How is this not illegal? It's out of my control.
For you: Zero
Solution: Supply and demand
Slashdot: Playing Favorites Since 1997
Use another service if you're not ok with their pricing scheme
I would have no problem with what you are saying if it weren't for the fact that the 'service' they are providing is access to a limited public resources they do not own but instead license it's use from the public. When you are granted a monopoly to resell a public resource, it generally comes with the stipulation that you operate in the public's best interest.
This is good... we can know exactly how much they're screwing us. This will be yet another legal disclosure to be buried in fine print, surrounded by legalese, and whisked away from the collective consciousness. Do they expect enough people to cancel their internet access, on principle, to pressure the ISPs to offer more reasonably priced plans? Give me a break.
This is yet another example of shifting the responsibility to individuals to work against gigantic corporations, which are designed specifically to insulate themselves from the actions of individuals. These companies are purposefully not giving the customers properly priced choices, because they know that there's nowhere customers can go to get properly priced choices. Until someone compels one or more of them to give properly priced choices, or gives consumers another option, the status quo will remain in effect.
It's not price fixing because we haven't actually seen them talk about it... right? There's the "free" market for you.
We had states compete with Comcast and Verizon. Guess what, they got sued because it was found illegal for government to compete with corporations.(The stories were on Slashdot) Yet somehow UPS and Fedex haven't found a way to sue away the Post Office...
God spoke to me
In a healthy market, market forces will drive you to price based on costs. Only an unhealthy market can support value based pricing.
The fact that there's so much value based pricing out there is sending us a message.
This whole bidding billions for frequencies is a crock. Only a company that raises the billions can hope to bid. So the incumbents issue a bond or whatnot and buy up huge chunks of spectrum.
Also they need to block the mergers. The pattern in Canada is that some snot nosed upstart gives them a run for their money and they buy them out. I suspect that the big guys get upset that the customers even got a taste of freedom.
These guys have had enough of a free run so first don't let them buy one ounce more spectrum. Next any spectrum that hasn't been used should be returned with 12 months of winning it. Eastlink in eastern Canada has been sitting on some spectrum with no explanation as to why they aren't using it. They are saying soon soon. How 'bout no; use it or loose it. Next the CRTC needs to be able to go after individual executives much like the SEC can hammer individual executives. So if some executive breaks the rules he is banned from the telco industry for X years just like finance types are banned from fiance for X years.
And lastly CRTC people need to be apart from the telco industry. If you worked for the telco industry then you can't be in the CRTC. If you are in the CRTC then you can't work for a telco company for 10 years.
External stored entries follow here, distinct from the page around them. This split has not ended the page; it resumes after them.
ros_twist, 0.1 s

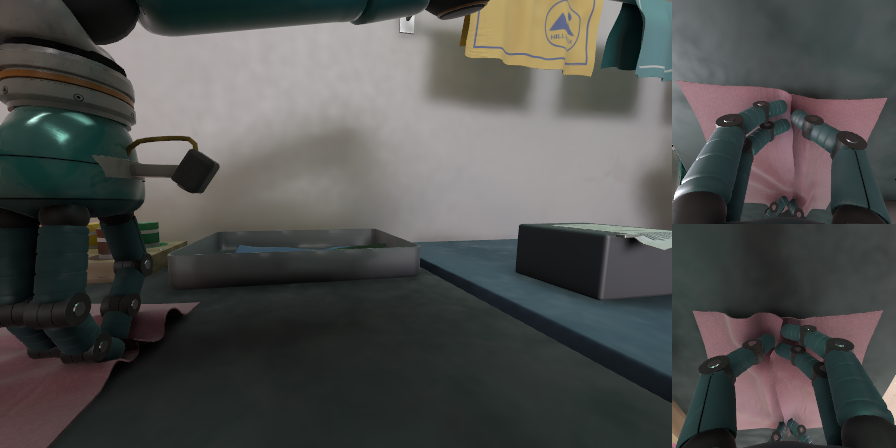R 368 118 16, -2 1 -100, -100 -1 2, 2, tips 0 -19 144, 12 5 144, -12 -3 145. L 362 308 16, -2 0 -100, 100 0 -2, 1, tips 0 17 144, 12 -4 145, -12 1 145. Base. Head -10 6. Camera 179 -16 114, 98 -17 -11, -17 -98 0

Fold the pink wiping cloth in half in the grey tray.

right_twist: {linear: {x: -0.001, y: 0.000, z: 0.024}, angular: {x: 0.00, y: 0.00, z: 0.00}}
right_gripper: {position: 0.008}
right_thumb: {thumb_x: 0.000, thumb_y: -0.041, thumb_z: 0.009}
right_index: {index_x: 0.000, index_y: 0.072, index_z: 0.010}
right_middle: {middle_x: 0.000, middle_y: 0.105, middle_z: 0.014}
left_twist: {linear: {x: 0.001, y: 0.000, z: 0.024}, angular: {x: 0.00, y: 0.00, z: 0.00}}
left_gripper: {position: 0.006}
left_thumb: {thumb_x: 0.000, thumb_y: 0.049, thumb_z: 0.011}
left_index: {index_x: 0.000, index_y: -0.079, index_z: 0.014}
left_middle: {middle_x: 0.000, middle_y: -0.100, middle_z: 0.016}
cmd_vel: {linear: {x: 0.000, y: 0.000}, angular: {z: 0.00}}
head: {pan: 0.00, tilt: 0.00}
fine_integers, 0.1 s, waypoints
Although the CRTC just nailed Bell good with their denial of Astral. Keep up the good work there.
Fixed monthly cost for maintaining the lines, then much smaller per-GB cost for bandwidth.
Simple, the USPS does not a have a profitable business model.
That's actually false. The USPS is profitable and self sufficient. All the dire warning crap you here about the USPS is because the owner of FedEx was good friends with the Bush family. In 2006, they managed to get Congress to require the USPS to fully pre-fund its retirement benefits for the next 75 years by 2016. 10 years to save enough to cover 75 years of benefits... that puts the USPS in the red every year. It is entirely an effort to break the postal union.
read more here
So what? It isn't about the cost to provide the service, it's the cost your customers are willing to pay.